All-Tech was created to be an Amway distributor of Amway’s new TeleCharge phone service. For reasons beyond All-Tech’s control, TeleCharge was a flop.
The economic loss doctrine forbids commercial contracting parties from escalating their contract dispute into a charge of tortious misrepresentation if they could have easily protected themselves from the misrepresentations now complained of in their contract.
When there is an express contract governing the relationship out of which a promise emerged, and no issue of consideration, there is no gap in the remedial system for promissory estoppel to fill.
Amway’s “TeleCharge” phone allowed customers at hotels and restaurants to place long-distance calls by credit card, with line charges divided between the hotel or restaurant and distributor. All-Tech was created to be an Amway distributor of TeleCharge phones. For reasons beyond All-Tech’s control, TeleCharge was a flop. All-Tech sued for intentional and negligent misrepresentation of the promising nature of TeleCharge.

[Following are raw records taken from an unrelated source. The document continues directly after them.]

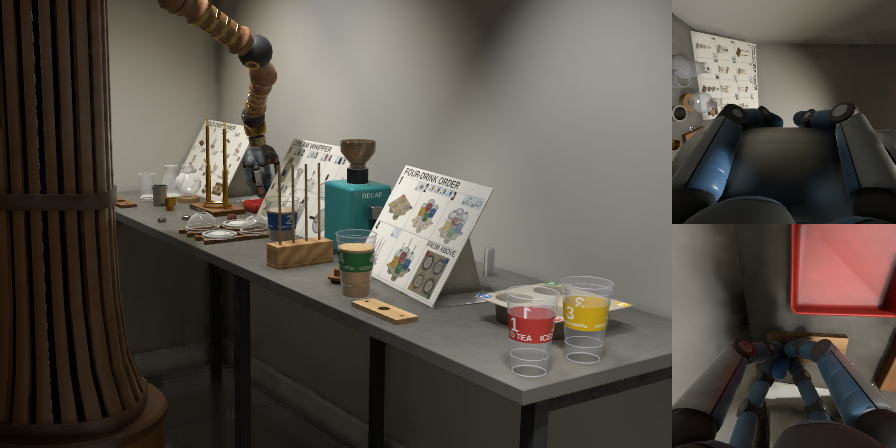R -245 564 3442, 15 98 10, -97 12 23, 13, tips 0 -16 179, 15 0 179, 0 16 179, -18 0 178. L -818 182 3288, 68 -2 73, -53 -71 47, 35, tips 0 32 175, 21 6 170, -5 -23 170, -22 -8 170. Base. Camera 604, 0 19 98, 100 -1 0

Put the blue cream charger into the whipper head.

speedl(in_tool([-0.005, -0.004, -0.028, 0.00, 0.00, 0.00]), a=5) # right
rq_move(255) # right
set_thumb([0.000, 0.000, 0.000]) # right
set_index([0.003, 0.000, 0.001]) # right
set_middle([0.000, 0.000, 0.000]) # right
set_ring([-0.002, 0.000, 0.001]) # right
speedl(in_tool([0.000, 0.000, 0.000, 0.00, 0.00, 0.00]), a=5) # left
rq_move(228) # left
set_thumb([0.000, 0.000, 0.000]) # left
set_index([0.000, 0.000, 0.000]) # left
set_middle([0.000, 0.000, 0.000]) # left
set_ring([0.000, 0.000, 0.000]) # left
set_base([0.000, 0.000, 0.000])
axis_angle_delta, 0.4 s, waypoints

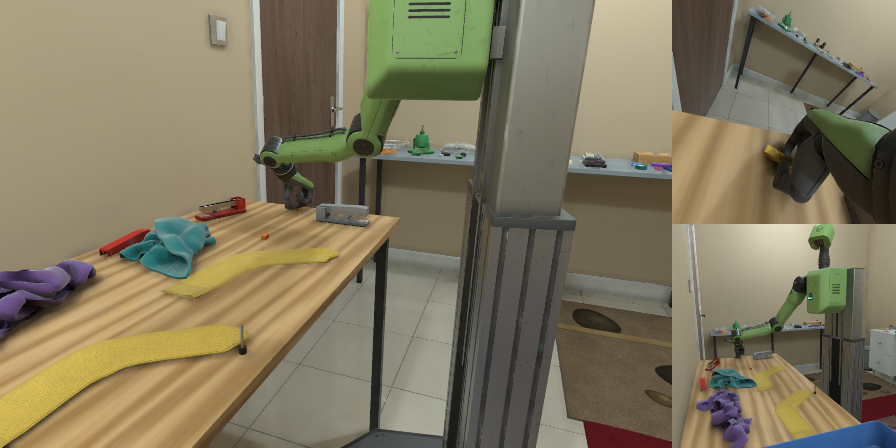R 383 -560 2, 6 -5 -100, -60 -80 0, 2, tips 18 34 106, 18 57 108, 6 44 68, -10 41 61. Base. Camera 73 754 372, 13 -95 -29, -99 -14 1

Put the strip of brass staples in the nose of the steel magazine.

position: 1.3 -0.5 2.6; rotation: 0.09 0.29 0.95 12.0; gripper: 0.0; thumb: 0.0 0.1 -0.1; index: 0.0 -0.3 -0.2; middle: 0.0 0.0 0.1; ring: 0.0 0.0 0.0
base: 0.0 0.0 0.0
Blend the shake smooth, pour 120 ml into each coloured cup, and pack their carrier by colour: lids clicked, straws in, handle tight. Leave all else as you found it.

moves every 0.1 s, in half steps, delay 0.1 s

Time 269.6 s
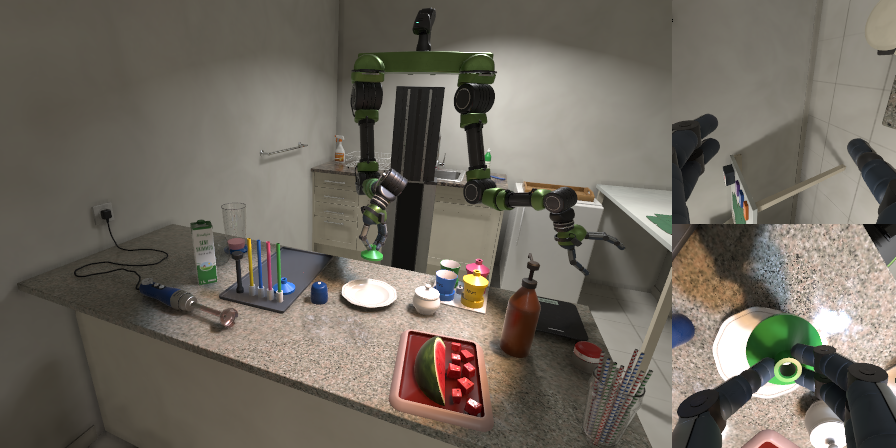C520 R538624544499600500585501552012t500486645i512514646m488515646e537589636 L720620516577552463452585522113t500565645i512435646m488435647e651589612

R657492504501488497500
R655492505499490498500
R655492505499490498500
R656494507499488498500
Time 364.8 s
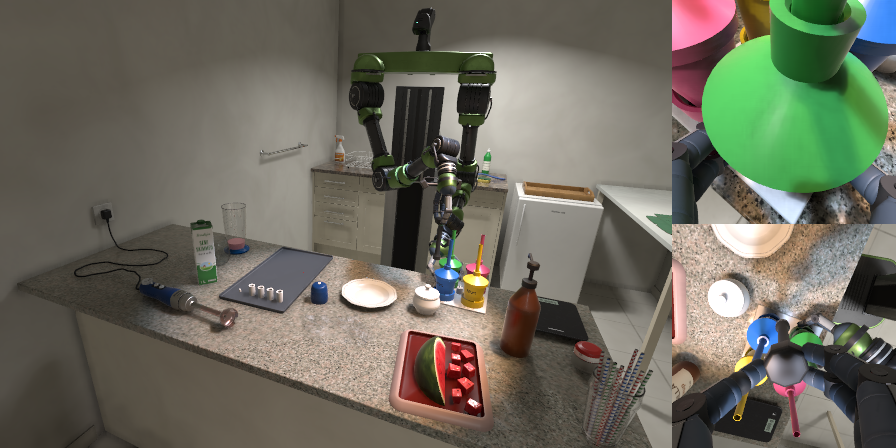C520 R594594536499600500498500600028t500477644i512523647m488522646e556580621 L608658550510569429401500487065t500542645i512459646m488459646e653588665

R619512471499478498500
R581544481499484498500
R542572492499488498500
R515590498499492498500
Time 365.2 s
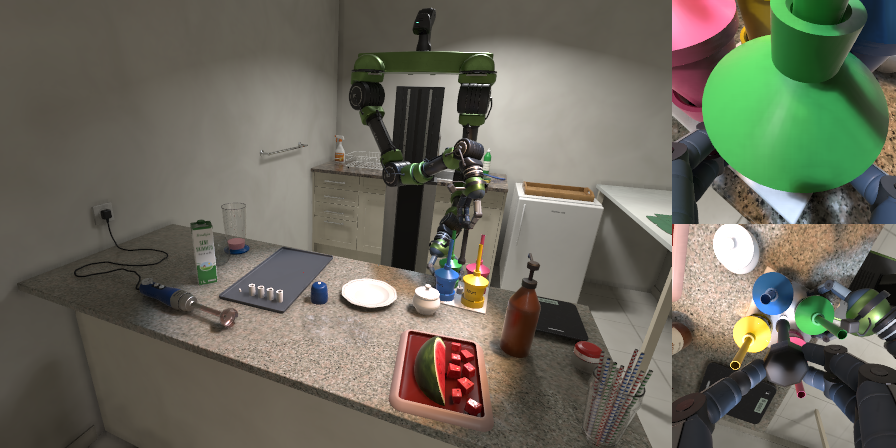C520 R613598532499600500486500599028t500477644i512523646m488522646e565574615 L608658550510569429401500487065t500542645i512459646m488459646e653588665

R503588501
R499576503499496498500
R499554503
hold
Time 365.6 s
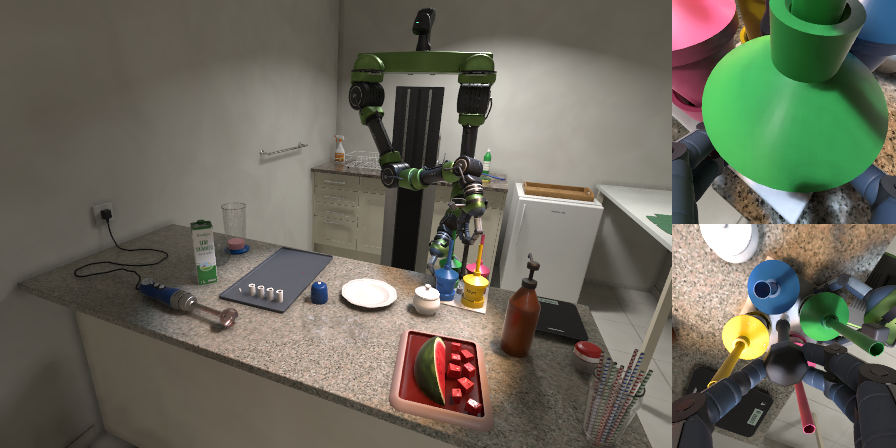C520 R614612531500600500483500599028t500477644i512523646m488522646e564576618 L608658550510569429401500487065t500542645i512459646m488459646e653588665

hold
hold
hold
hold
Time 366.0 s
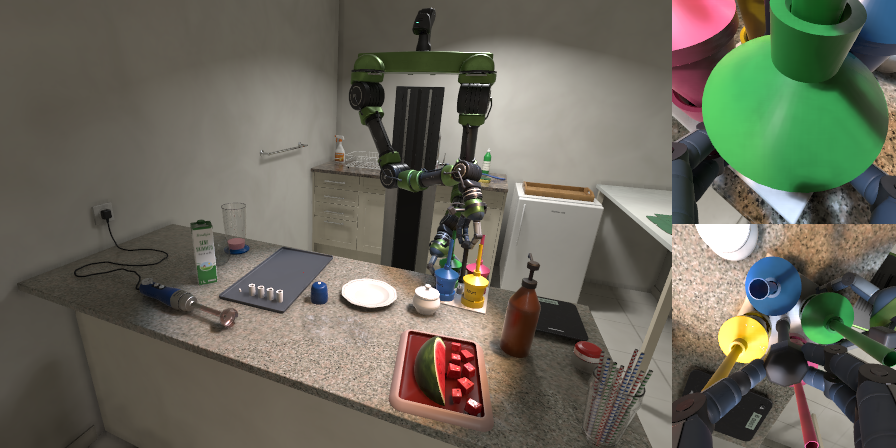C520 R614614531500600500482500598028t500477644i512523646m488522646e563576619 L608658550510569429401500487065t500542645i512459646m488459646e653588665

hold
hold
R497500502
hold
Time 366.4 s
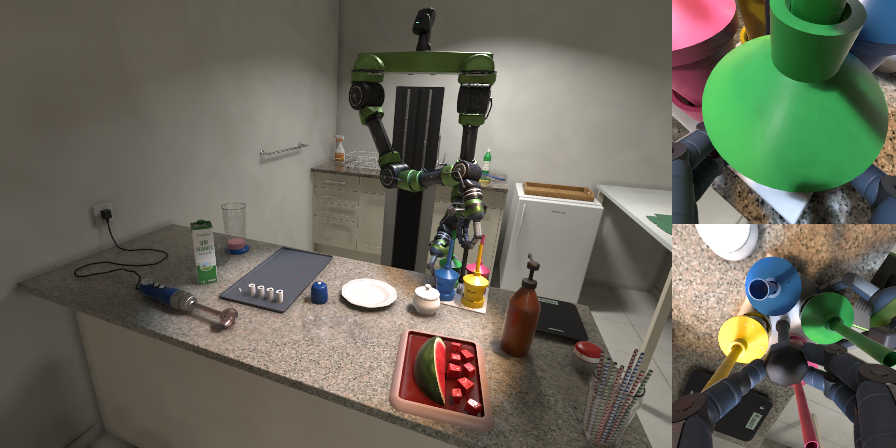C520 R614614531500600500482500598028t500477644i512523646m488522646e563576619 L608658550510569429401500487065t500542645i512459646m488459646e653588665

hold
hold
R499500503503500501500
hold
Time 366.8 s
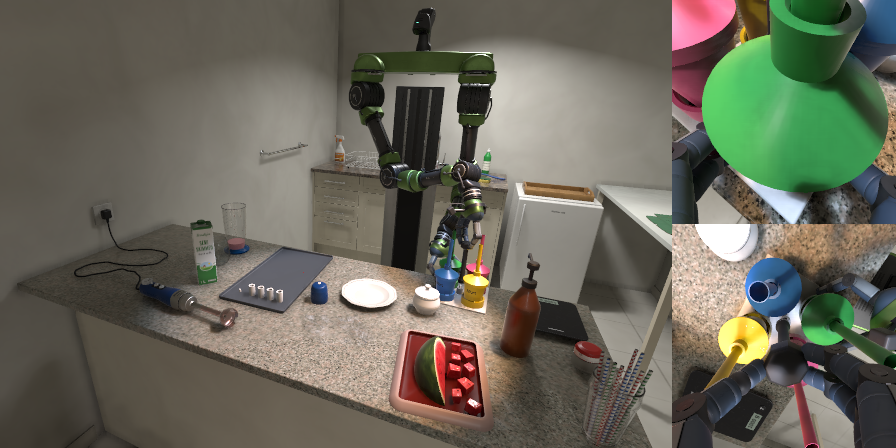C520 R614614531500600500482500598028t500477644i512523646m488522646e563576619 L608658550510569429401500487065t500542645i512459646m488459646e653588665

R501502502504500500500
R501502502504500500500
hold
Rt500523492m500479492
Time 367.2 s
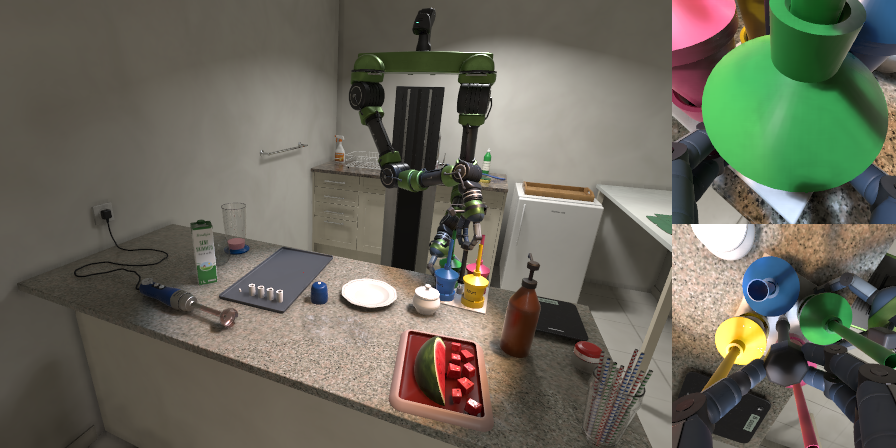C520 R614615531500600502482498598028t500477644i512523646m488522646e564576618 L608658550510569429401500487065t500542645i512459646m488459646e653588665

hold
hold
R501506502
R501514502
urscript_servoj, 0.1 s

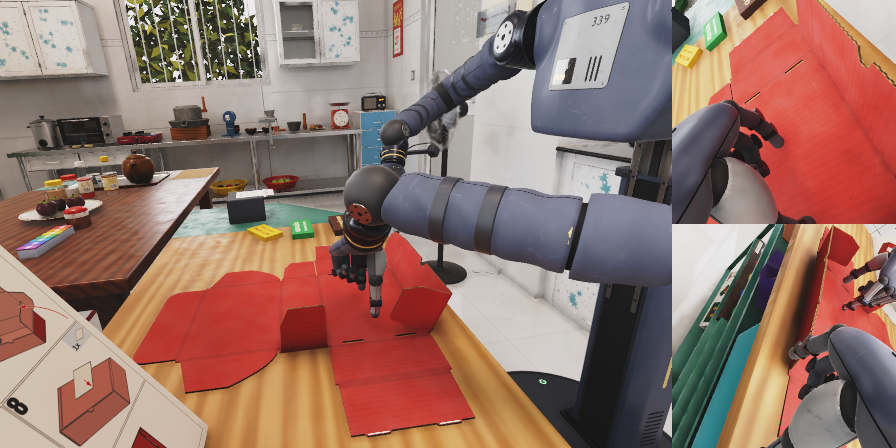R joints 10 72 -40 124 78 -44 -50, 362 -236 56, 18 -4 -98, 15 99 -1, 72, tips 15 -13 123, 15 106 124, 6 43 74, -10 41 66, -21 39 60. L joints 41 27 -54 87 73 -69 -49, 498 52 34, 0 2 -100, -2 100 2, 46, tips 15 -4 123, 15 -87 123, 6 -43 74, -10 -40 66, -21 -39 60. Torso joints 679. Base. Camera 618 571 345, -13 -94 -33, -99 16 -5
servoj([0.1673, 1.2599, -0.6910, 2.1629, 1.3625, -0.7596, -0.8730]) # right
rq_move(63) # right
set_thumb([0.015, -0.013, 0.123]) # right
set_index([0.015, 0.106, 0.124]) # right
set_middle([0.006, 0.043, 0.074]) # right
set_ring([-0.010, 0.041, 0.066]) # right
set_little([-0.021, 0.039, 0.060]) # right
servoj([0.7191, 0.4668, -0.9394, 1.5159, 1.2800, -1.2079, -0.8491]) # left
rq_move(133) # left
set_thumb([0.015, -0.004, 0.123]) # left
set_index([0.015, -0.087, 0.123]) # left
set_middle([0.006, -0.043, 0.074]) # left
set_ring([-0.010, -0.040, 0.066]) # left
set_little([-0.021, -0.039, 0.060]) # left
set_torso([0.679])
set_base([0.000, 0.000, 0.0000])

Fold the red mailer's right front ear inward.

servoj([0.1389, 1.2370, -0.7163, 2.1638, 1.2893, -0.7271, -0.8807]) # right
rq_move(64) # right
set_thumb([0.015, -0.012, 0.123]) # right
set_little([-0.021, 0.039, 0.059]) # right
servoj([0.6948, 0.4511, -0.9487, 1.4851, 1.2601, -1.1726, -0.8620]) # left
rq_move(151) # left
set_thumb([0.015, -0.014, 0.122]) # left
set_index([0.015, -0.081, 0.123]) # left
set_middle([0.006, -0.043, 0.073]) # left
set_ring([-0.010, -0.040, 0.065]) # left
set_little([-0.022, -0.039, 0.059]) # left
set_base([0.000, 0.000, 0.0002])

Should the trial court have granted Amway’s motion for summary judgment on the claims of intentional misrepresentation and promissory estoppel?
The trial court was correct to grant Amway’s motion for summary judgment on the claims of intentional misrepresentation and promissory estoppel.
The common law economic loss doctrine limited who could bring a tort suit for personal injury or damages to property to the injured person or owner of the damaged property and not persons with commercial links to the owner. The rationale was that neither party should have to pay for a tort’s indirect beneficial and harmful consequences when insurance or contractual provisions would provide for a better remedy.
Where well-developed contractual remedies provide for instances of breach of warranty, tort remedies would unnecessarily duplicate the contract remedies or undermine contract law protections of, for example, the parol evidence rule.
Here, the misrepresentations were based in warranties, and All-Tech failed to present any evidence of an actionable misrepresentation, as some of the alleged misrepresentations were corrected before All-Tech even purchased the TeleCharge phones and some of the representations were not even made by Amway but rather one of its independent contractors.
Likewise, the doctrine of promissory estoppel does not apply. Promises are usually forward-looking. Amway’s promise was not a promise to do something in the future, but rather a warranty of a past or existing condition. A warranty may induce reasonable reliance in limited circumstances, but not as a run-around to the parol evidence rule or the fact that puffery is not actionable as a misrepresentation.